Au sein d’une DSI qui compte 50 personnes, Bertrand Errard dirige une petite équipe de cinq experts fonctionnels (SAP finance, HyperionFM, etc.), dédiés à la finance. Son salaire dépasse les 100 000 euros par an. Son évolution professionnelle ? Il l’imagine maintenant davantage en tant que DSI corporate que dans une direction financière.«Même si, en étant depuis 15 ans dans l’entreprise, je suis connu sous les deux casquettes et je pourrais encore évoluer dans les deux filières», estime-t-il. A mesure que les sociétés grandissent et se structurent, la demande d’internalisation des compétences IT finance s’accroît et ces métiers deviennent plus en vue.

«Dans les grands groupes, les directions financières sont plus organisées et spécialisées. Alors que dans leur phase de déploiement, elles faisaient appel à des sociétés de services spécialisées extérieures, dans la phase de recette, elles recrutent ou font évoluer quelqu’un. Les directions financières constituent alors leur propre équipe d’informaticiens trésorerie ou contrôle», constate Rassan Yaghmaei. «Sans que l’on puisse parler d’un véritable boom sur ces métiers, les structures matures recherchent de plus en plus des spécialistes», confirme David Majorel.
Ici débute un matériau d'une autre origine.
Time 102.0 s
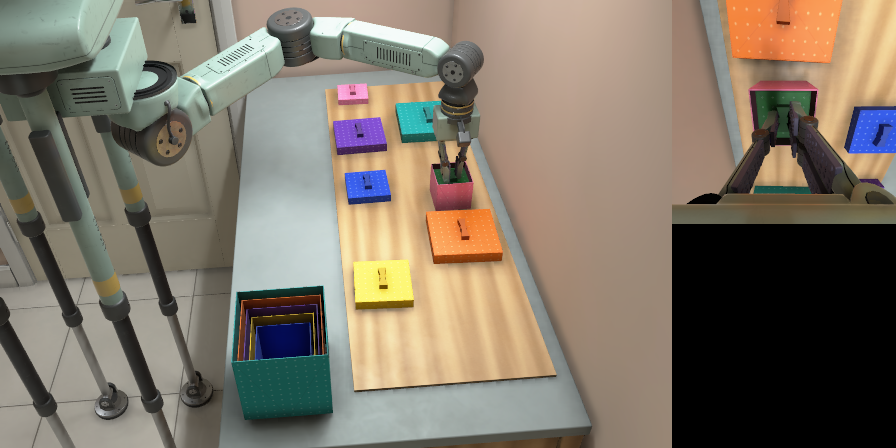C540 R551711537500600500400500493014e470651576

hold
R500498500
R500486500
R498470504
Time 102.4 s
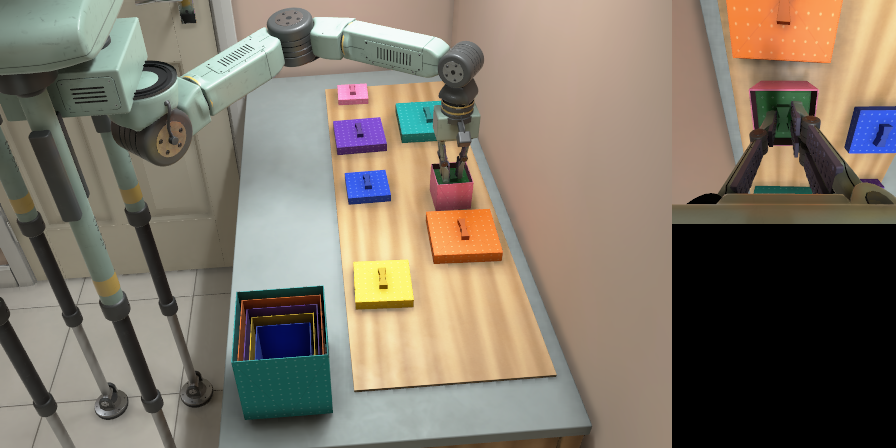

Or, les compétences manquent. «Les candidats à l’expertise forte sont difficiles à trouver, surtout dans la trésorerie», poursuit ce dernier. Les spécialistes des logiciels tels que SAP-Fico, BFC, HFM, KTP ou Kondor sont aujourd’hui trop rares sur le marché. Conséquence, les salaires montent en flèche et, pour ceux qui sont en poste, les sollicitations pour changer d’entreprise sont fréquentes.

C’est le cas de Bertrand Chéron, 32 ans, administrateur systèmes de reporting financier dans un groupe pharmaceutique. Ce diplômé de l’Inseec Bordeaux a commencé sa carrière comme consolideur avant de faire connaissance avec l’outil Magnitude – à la faveur d’un passage chez l’éditeur de ce logiciel dédié aux filiales – et d’en devenir spécialiste. Il y a quelques mois, après sept années dans un autre grand groupe du secteur, il a changé d’entreprise. Au passage, en négociant un salaire de près de 70 000 euros annuels, il a réussi à faire grimper sa rémunération de 10 %, pour des fonctions similaires. «Et environ une fois par mois je suis sollicité par des cabinets de recrutement pour savoir si je suis “à l’écoute du marché”», confie-t-il. Ingrid Andréani chez Edenred confirme qu’ils – ou elles – ne sont pas nombreux à ce genre de poste.
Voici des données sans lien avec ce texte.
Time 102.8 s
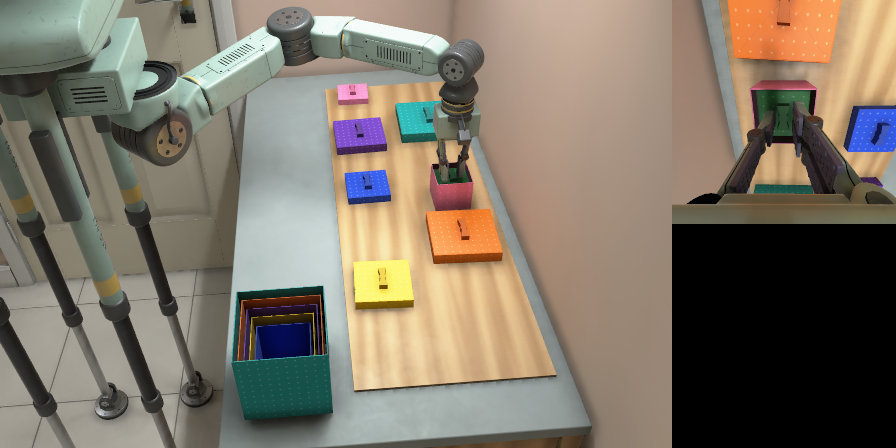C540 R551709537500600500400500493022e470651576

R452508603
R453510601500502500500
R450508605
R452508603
«Avoir une double casquette finance et systèmes d’information n’est pas fréquent. Il faut avoir envie de se plonger dans les logiciels : c’est ingrat et peu considéré par la finance. Certains y voient une régression. Je pense au contraire que c’est un enrichissement», défend-elle. Pari réussi semble-t-il pour cette femme énergique qui encadre une équipe de douze personnes.«La fonction SI prend désormais une place prépondérante dans la fonction finance et tout l’intérêt pour mon service est d’être un interlocuteur incontournable, confie-t-elle. Pour cela, nous devons être force de proposition et non de simples exécutants.» Un service que son employeur sait récompenser : son salaire frise les 130 000 euros annuels, sans compter la voiture de fonction. Voilà des métiers qui valent bien quelques efforts d’apprentissage.
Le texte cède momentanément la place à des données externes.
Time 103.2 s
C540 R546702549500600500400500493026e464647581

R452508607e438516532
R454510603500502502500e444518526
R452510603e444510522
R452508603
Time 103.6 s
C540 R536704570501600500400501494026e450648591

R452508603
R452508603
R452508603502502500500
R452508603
Des rémunérations attractives

Administrateur d’un outil avec deux ou trois ans d’expérience : 40 000 à 45 000 euros bruts annuels.

Expert outil (SAP, KTP, etc.) cinq ans d’expérience : 60 000 à 70 000 euros dans une entreprise de taille moyenne, 90 000 euros dans une grande structure.

Directeur SI finances : 60 000 à 80 000 euros pour une équipe de taille moyenne, plus de 100 000 euros en encadrant une équipe importante.